Neuroimaging Core

Arpana “Annie” Gupta, PhD

We provide a wide range of services to support researchers and clinicians interested in multimodal neuroimaging data obtained from human studies related to existing data sets, ongoing studies, new studies and grant development, to name a few.

Our automated pipelines are able to handle processing from using various acquisition protocols.

For more information, contact Arpana Gupta, PhD, Core Director, at [email protected]
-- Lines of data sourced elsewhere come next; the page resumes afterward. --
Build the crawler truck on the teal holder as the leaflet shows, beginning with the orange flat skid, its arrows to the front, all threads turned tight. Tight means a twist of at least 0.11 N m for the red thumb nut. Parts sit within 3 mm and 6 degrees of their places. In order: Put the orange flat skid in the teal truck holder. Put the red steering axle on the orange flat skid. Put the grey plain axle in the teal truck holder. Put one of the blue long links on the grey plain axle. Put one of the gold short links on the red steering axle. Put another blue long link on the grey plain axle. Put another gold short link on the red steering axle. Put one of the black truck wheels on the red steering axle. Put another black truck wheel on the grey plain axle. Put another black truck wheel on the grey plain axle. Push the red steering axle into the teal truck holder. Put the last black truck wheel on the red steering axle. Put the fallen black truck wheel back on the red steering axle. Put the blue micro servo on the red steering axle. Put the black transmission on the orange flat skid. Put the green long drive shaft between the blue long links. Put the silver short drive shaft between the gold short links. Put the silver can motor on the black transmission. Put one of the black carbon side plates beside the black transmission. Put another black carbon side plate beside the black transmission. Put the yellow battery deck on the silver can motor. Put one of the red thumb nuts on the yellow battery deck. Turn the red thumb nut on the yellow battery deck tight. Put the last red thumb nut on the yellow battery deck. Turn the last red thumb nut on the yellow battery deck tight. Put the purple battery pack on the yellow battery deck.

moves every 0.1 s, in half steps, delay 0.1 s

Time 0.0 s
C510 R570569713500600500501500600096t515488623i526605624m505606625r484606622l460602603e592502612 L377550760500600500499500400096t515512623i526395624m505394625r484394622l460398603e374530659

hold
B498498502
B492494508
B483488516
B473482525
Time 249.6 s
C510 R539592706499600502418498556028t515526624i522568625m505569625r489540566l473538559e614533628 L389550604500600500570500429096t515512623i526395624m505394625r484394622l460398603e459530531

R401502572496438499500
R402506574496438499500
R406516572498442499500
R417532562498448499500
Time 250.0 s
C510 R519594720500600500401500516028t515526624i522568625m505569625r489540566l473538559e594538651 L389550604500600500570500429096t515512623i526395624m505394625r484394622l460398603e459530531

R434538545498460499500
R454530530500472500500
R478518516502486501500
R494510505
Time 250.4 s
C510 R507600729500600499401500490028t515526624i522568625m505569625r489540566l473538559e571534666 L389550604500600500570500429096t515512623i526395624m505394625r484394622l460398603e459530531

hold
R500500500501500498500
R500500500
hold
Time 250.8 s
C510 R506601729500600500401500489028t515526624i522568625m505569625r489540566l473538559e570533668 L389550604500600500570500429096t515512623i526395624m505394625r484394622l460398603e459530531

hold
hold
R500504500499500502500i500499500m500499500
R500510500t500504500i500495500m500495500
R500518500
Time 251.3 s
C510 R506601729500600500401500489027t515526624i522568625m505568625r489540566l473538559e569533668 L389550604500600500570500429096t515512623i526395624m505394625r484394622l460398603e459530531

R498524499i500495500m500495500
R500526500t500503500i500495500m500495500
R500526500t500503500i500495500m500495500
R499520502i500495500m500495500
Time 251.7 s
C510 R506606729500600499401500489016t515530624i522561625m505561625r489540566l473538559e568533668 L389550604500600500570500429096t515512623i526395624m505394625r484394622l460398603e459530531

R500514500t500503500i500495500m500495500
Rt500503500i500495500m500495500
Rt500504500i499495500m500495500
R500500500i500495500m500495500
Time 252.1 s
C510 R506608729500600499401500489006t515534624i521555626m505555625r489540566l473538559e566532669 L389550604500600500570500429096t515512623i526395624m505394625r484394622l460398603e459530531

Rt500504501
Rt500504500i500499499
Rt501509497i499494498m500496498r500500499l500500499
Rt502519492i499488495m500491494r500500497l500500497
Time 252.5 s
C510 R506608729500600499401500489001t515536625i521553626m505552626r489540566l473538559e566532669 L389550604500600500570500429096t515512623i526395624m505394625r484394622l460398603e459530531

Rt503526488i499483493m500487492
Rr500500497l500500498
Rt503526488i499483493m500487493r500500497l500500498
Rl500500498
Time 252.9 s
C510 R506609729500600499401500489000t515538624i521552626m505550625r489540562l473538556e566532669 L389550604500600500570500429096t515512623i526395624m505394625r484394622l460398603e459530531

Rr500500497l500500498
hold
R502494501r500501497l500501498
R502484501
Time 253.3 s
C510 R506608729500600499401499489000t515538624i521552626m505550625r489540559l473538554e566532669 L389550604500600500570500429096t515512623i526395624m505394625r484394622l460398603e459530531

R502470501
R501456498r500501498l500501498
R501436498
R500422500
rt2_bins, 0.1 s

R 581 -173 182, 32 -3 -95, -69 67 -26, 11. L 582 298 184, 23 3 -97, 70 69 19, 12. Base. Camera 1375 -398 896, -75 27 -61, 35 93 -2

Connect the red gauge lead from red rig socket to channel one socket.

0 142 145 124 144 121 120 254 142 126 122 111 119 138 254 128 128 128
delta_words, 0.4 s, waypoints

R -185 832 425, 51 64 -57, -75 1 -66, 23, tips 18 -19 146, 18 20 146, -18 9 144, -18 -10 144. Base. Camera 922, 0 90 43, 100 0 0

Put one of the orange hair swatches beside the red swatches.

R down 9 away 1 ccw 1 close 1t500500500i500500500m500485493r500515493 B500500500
The major categories of services provided by the Neuroimaging Core

  1. Consultation on data acquisition and experimental design
  2. Brain preprocessing of raw brain images
    • Quality control
    • Preprocessing
    • Neuroimaging data will undergo quality control using our optimized and standardized Brain Imaging Data Structure (BIDS)-App, MRIQC and established protocols. BIDS-Apps have been developed to assess a wide range of quality control metrics, and implement a growing number of popular functional and structural MRI analyses
  3. Advanced neuroimaging methodologies including
    • Regional brain grey matter morphometry (structural magnetic resonance imaging),
    • Functional (resting state and task-based fMRI)
    • Anatomical microstructural connectivity (diffusion spectrum imaging)
  4. Figure1-Neuroimaging Core
    Advanced multimodal data analyses

Novel approaches for large datasets such as network-based analysis (e.g., Graph theory-based association network analysis). See computational pipeline (on right.)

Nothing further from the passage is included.